Naijeria: In addition to all Lisa said, I think it’s important that during the data validation phase you actually involve the people who you interviewed initially to collect this data and not make assumptions on the insights you gathered. Involvement of stakeholders in the whole analytics process can often be overlooked.

Lisa: Yes, and if we don’t get it right, the risk is poorly-designed products that don’t reach the people they are intended for. We protect against this at Girl Effect by involving people in our product design who are closest to the communities we work with and have experience of the issues discussed. For instance, when we retrain the AI in Big Sis, which enables the chatbot to recognise and respond to girls’ statements, we have a team who checks if the phrases are accurate. That team is made of South African women, gender experts and content specialists who understand the communities we work with.

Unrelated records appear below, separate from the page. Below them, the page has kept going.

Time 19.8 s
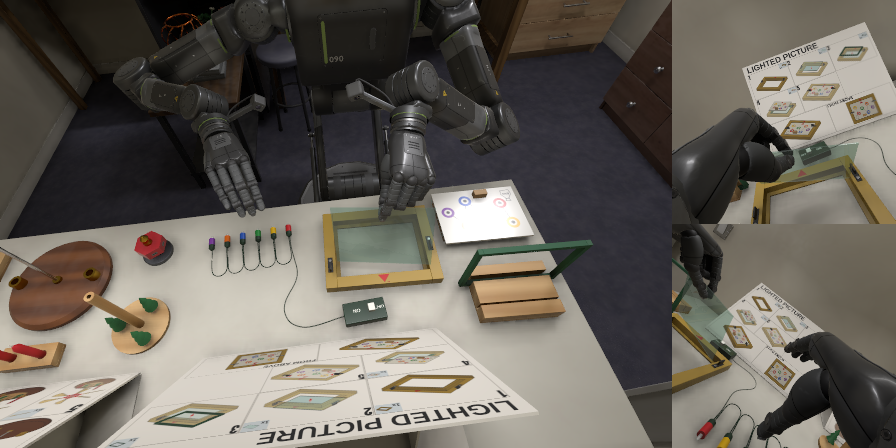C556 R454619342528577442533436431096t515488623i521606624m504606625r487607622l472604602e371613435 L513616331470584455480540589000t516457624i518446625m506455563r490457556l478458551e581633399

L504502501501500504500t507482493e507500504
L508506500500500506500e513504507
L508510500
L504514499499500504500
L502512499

Q: How else do we capture girls’ voices in our data collection at Girl Effect?

Naijeria: My question with data is always: who is collecting the data and is the community involved? If you are going to collect data about me, involve me from the beginning and help me understand the context. That’s the approach we take at Girl Effect through our Technology-Enabled Girl Ambassadors, for example. TEGA is Girl Effect’s girl-operated research tool, co-created with young women, that enables girls to collect real-time insights into the lives of their peers.

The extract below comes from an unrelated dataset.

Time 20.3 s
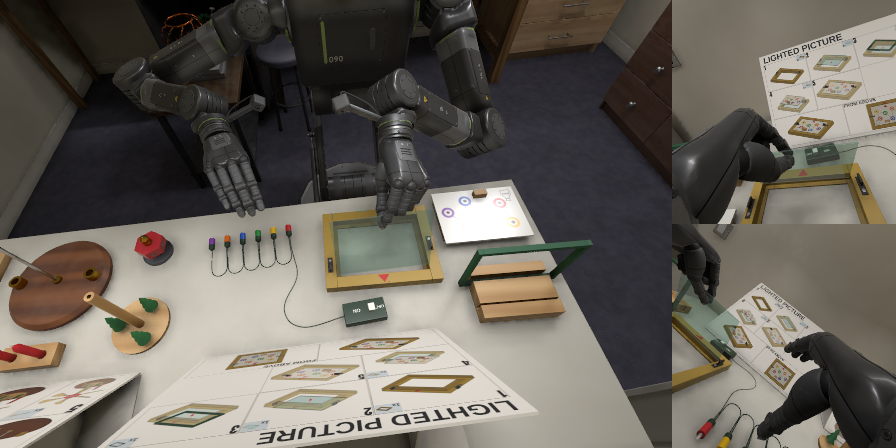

Lisa: Research methods are such an important component. What does intention and compensation mean for someone who is essentially a co-author of the research? I’ve always been so fascinated by TEGA. The programme is designed to upskill and economically empower, and each TEGA gains an internationally-recognised market research qualification from the Market Research Society. They are trained and paid accredited researchers.

Q: Finally, what particular struggles do you think NGOs face in terms of how to use, organise and understand data? What could be done to overcome them?

Lisa: Many NGOs are trying to solve the same problems. But we don’t always have the time, budget and scope to collect data so that it can be shared with each other, in a shared repository, for instance. So one of the calls-to-action for non-profits could be to say: let’s make sure we’re standardising our approaches to data for global usage

Naijeria: The challenge I see is that data is often attached to a specific project, to answer a specific question. If, for example, you were doing a project on the use of sanitary towels in Kenya, the final analysis and report would only focus on that. But there are other nuggets of information that you might leave out of the report, because it is not directly relevant to the research question. When you’re collecting data about access to sanitary towels, for example, there are many other aspects that affect a girls’ access to them. Are we reporting on this as well? We forget that a lot of data has been collected over time in various projects by different organizations.

Lisa: The other challenge we all experience working in tech in the nonprofit space, is mapping user journeys across complex digital ecosystems of multiple products and platforms, from Google to Facebook, to TikTok. It is really hard to tell if a user has asked a specific question, accessed a service provider, or is now ready for my next recommendation to support them on their journey. But it is exciting and so important. That’s why we are working on our new Data Platform Mission at Girl Effect to try to understand the unique user journeys that exist through our products and product ecosystems, and I strongly suspect that we’re going to find something that surprises us in terms of learning how to tell stories differently about data and making connection points. Ultimately we want to make sure we’re providing girls with the most relevant content and experiences possible for them.

Thank you both!

At Girl Effect, we take girls’ data very seriously. All of our tech products require active consent from girls before they engage with our content, and the data is anonymised and has no PII. We are transparent about how we will use girls’ data and have designed our consent process with data protection and youth participation experts to ensure it is as youth friendly as possible. We regularly review our terms and conditions to ensure they are up-to-date and user friendly.